Gerechtshof Leeuwarden, 18-09-2012, BX7847, BK 11/00210 WOZ
Gerechtshof Leeuwarden, 18-09-2012, BX7847, BK 11/00210 WOZ
Gegevens
- Instantie
- Gerechtshof Leeuwarden
- Datum uitspraak
- 18 september 2012
- Datum publicatie
- 20 september 2012
- ECLI
- ECLI:NL:GHLEE:2012:BX7847
- Formele relaties
- Cassatie: ECLI:NL:HR:2013:66, Bekrachtiging/bevestiging
- Zaaknummer
- BK 11/00210 WOZ
Inhoudsindicatie
In geschil is het antwoord op de vraag of aan belanghebbende terecht is aangeslagen voor het gebruikersdeel van de onroerendezaakbelasting.
Uitspraak
GERECHTSHOF LEEUWARDEN
Sector belastingrecht
nummer: 11/00210
uitspraakdatum: 18 september 2012
Uitspraak van de eerste meervoudige belastingkamer
op het hoger beroep van
X te Z (hierna: belanghebbende)
tegen de uitspraak in de zaak met het nummer AWB 10/2148 van de rechtbank Leeuwarden van 30 mei 2011 in het geding tussen belanghebbende en
de heffingsambtenaar van de gemeente Heerenveen (hierna: de Heffingsambtenaar)
1. Ontstaan en loop van het geding
1.1 De Heffingsambtenaar heeft bij beschikking op grond van de Wet waardering onroerende zaken (hierna: de Wet WOZ) de waarde van de onroerende zaak a-weg te L, per waardepeildatum 1 januari 2009, voor het jaar 2010 vastgesteld op € 19.000. In het desbetreffende geschrift zijn ook de aanslagen onroerendezaakbelasting voor het eigenaarsdeel en het gebruikersdeel bekendgemaakt.
1.2 Op het bezwaarschrift van belanghebbende tegen het gebruikersdeel van de aanslag in de onroerendezaakbelasting heeft de Heffingsambtenaar bij uitspraak op bezwaar de aanslag gehandhaafd.
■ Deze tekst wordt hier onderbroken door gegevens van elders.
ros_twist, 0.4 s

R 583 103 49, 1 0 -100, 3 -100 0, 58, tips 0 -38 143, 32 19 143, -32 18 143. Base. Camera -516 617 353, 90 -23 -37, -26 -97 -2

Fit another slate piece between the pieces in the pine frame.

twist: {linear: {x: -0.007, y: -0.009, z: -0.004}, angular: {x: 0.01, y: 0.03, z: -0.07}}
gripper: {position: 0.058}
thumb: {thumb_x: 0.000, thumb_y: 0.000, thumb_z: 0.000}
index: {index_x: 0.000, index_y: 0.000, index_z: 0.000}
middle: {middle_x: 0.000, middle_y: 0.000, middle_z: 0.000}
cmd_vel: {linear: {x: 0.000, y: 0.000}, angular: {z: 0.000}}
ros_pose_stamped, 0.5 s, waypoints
1.3 Belanghebbende heeft tegen deze uitspraak beroep ingesteld bij de rechtbank Leeuwarden (hierna: de Rechtbank). De Rechtbank heeft het beroep bij uitspraak van 30 mei 2011 ongegrond verklaard.
1.4 Tegen deze uitspraak is door belanghebbende hoger beroep aangetekend. De Heffingsambtenaar heeft een verweerschrift ingediend.
1.5 Tot de stukken van het geding behoren, naast de hiervoor vermelde stukken, het van de Rechtbank ontvangen dossier dat op deze zaak betrekking heeft alsmede alle stukken die nadien, al dan niet met bijlagen, door partijen in hoger beroep zijn overgelegd.
1.6 Het onderzoek ter zitting heeft plaatsgevonden op 27 juni 2012 te Leeuwarden. Daarbij zijn verschenen en gehoord namens de Heffingsambtenaar A. Belanghebbende is met kennisgeving vooraf niet verschenen. Van het verhandelde ter zitting is een proces-verbaal opgemaakt dat aan deze uitspraak is gehecht.
2. Feiten
2.1 Belanghebbende is eigenaar van de onroerende zaak. De onroerende zaak betreft een natuurterrein. Belanghebbende heeft het exclusieve recht om daar aanwezig te zijn.
2.2 De onroerende zaak wordt beheerd door belanghebbende, een natuurlijk persoon. Belanghebbende houdt zich niet beroepsmatig met natuurbeheer bezig.
3. Geschil en standpunten van partijen
3.1 In geschil is het antwoord op de vraag of aan belanghebbende terecht is aangeslagen voor het gebruikersdeel van de onroerendezaakbelasting.
3.2 Belanghebbende beantwoordt voormelde vraag ontkennend. De Heffingsambtenaar beantwoordt deze vraag bevestigend.
3.3 Belanghebbende stelt dat de Heffingsambtenaar discrimineert door in de uitzondering die geldt voor natuurterreinen onderscheid te maken tussen rechtspersonen en natuurlijke personen, en dat dit onderscheid gezien de kosten voor de oprichting van een rechtspersoon meebrengt dat onderscheid wordt gemaakt naar financiële draagkracht. Belanghebbende vindt dat het gemaakte onderscheid getoetst moet worden aan onder andere de Grondwet en Europese regelgeving en verwijst voorts naar jurisprudentie betreffende de verschuldigdheid van overdrachtsbelasting. Belanghebbende stelt verder dat de bestreden beslissing ten onrechte niet is ondertekend door of namens het college van Burgemeester en Wethouders.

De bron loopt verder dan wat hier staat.